Juan Bosco Díaz-Urmeneta
Profesor titular de estética (jubilado) y crítico de arte *

 

[Pintor realista]
¿Cuándo podría la naturaleza con imágenes jamás acabarse?
Nietzsche, La gaya ciencia

 

 1. En una época, la nuestra, demasiado generosa en retóricas y en exceso proclive a revivir los peores mitos románticos, no está de más volver los ojos al legado del arte realista, siendo consciente de sus limitaciones (sobre las que ironizó Nietzsche) y sabiendo también que el arte ha desbordado los márgenes por los que discurría hace dos siglos. Reflexionar además sobre el realismo tal vez pueda ofrecer algunas pistas para un problema de difícil solución: la verdad de la obra de arte. 

Les demoiselles des bords de la Seine (été), obra de Courbet (1856-57)

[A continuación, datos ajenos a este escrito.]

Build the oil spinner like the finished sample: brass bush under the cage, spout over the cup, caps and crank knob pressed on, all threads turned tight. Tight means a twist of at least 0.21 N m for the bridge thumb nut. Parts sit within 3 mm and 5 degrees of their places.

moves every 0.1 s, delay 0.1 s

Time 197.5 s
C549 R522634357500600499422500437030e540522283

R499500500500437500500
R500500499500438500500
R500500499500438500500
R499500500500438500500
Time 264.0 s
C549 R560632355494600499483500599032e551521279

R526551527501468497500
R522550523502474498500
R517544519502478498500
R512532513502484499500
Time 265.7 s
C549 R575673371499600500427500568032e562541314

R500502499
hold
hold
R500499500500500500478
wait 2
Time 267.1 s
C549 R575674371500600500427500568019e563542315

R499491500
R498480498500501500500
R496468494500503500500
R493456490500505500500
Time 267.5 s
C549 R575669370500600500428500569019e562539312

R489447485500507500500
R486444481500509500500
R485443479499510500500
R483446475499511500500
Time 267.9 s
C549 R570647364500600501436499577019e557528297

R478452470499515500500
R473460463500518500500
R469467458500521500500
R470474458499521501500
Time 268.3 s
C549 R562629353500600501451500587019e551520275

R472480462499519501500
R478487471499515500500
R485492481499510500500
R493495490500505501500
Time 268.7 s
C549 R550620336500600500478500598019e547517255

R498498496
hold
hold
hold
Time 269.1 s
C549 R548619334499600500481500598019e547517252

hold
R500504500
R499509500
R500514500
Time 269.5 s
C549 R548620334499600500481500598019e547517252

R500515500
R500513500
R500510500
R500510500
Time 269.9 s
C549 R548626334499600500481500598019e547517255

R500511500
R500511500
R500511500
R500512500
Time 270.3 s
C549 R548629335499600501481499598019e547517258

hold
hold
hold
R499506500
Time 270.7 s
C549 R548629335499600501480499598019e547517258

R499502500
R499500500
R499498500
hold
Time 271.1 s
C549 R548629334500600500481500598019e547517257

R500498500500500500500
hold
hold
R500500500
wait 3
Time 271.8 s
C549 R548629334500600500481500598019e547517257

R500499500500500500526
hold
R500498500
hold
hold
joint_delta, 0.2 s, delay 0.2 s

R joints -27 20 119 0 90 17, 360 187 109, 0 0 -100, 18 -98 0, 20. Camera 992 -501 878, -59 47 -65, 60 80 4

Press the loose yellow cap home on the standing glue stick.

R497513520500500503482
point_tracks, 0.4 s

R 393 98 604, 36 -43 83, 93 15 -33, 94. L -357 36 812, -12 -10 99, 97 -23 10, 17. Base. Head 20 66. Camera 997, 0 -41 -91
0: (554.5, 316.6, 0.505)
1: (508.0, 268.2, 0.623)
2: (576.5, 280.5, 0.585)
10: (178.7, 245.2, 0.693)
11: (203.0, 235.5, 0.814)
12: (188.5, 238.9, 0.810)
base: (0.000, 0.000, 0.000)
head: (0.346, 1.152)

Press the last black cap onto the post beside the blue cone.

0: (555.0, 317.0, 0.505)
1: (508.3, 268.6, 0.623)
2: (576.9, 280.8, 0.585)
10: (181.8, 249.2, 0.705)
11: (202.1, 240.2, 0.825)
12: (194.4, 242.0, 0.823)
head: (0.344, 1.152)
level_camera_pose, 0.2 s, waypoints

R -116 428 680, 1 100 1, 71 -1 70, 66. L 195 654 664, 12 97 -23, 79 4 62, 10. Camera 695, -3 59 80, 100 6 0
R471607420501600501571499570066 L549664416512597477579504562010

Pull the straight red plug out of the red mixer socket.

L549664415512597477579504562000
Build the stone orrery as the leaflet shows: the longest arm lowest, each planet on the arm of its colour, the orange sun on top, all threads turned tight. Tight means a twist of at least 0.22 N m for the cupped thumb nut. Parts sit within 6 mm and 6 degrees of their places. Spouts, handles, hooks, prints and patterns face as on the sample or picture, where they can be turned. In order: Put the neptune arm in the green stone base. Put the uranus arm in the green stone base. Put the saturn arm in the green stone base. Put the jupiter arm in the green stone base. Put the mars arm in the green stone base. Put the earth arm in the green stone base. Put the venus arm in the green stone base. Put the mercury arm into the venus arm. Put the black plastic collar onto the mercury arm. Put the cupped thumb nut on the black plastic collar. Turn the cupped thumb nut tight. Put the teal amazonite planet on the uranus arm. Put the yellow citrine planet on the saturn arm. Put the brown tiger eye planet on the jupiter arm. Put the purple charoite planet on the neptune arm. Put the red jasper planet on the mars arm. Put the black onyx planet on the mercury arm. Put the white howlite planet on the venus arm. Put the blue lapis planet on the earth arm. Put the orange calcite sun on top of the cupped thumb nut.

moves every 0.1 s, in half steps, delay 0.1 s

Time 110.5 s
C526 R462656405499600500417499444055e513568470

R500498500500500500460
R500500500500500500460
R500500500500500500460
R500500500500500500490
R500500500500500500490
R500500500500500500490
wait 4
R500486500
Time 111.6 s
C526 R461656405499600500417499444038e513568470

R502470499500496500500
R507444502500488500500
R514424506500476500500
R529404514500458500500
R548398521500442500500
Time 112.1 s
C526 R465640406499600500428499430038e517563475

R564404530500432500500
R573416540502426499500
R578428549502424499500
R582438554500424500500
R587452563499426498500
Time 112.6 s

2. Tomo como punto de partida un cuadro de Courbet, Les demoiselles des bords de la Seine (été). Courbet lo pintó en 1856 y el jurado del Salon de 1857 aceptó exponerlo, dando ocasión a los críticos para extenderse en el rechazo al cuadro. 

El primer rechazo se centraba en el tamaño del cuadro ¿de cuando acá una pintura de género podía tener ese formato, un lienzo de 174 x 200 cm? Semejantes dimensiones, con el honor que acarreaban, se reservaban para los cuadros de historia, esto es, para las hazañas de dioses, reyes, héroes o santos, pero no para dos muchachas, una de ellas a medio vestir, holgazaneando a orillas del Sena. 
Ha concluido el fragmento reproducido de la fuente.